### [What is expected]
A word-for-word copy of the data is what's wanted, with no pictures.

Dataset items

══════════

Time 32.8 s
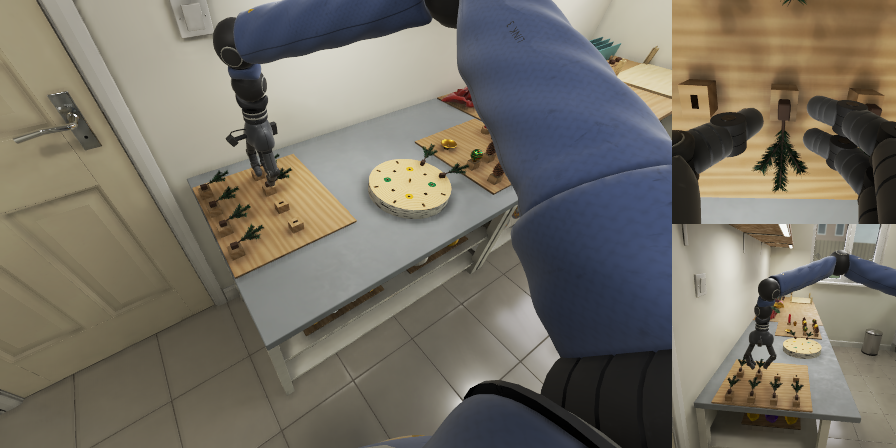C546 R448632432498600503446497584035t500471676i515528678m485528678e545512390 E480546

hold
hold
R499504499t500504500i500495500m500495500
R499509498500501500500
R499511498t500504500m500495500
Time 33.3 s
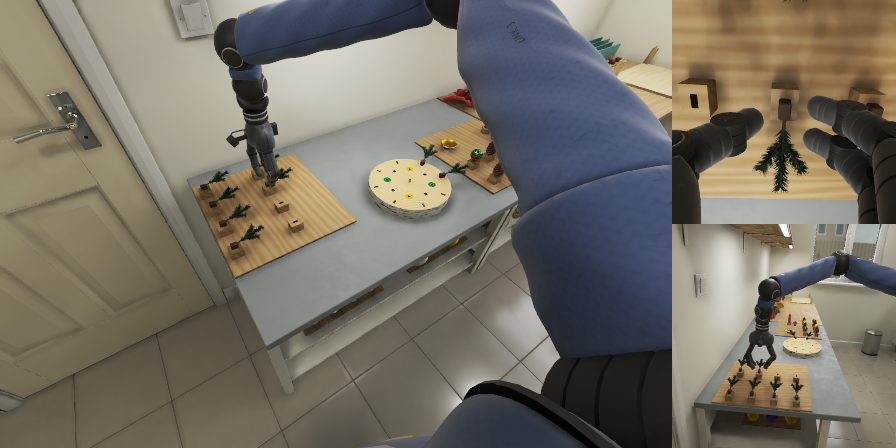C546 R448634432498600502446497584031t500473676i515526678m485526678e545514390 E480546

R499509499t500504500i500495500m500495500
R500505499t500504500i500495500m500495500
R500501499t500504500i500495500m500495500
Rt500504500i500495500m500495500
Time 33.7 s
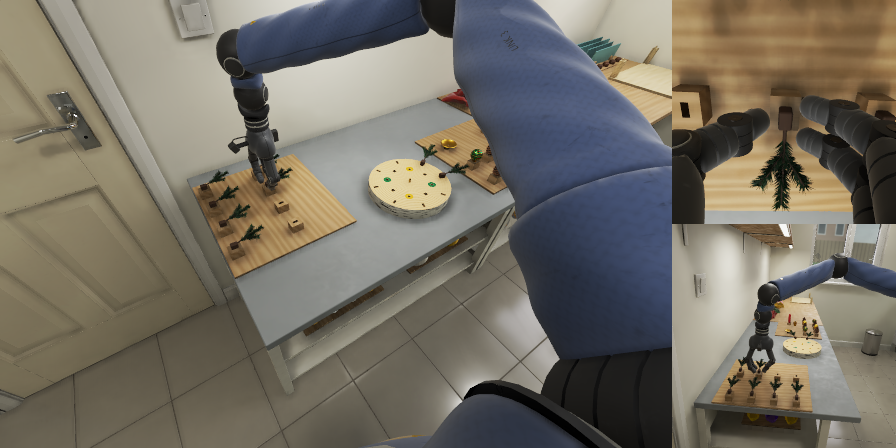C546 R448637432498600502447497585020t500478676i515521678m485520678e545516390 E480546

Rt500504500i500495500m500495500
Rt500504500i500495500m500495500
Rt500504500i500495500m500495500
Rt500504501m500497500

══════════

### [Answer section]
Time 32.8 s
C546 R448632432498600503446497584035t500471676i515528678m485528678e545512390 E480546

hold
hold
R499504499t500504500i500495500m500495500
R499509498500501500500
R499511498t500504500m500495500
Time 33.3 s
C546 R448634432498600502446497584031t500473676i515526678m485526678e545514390 E480546

R499509499t500504500i500495500m500495500
R500505499t500504500i500495500m500495500
R500501499t500504500i500495500m500495500
Rt500504500i500495500m500495500
Time 33.7 s
C546 R448637432498600502447497585020t500478676i515521678m485520678e545516390 E480546

Rt500504500i500495500m500495500
Rt500504500i500495500m500495500
Rt500504500i500495500m500495500
Rt500504501m500497500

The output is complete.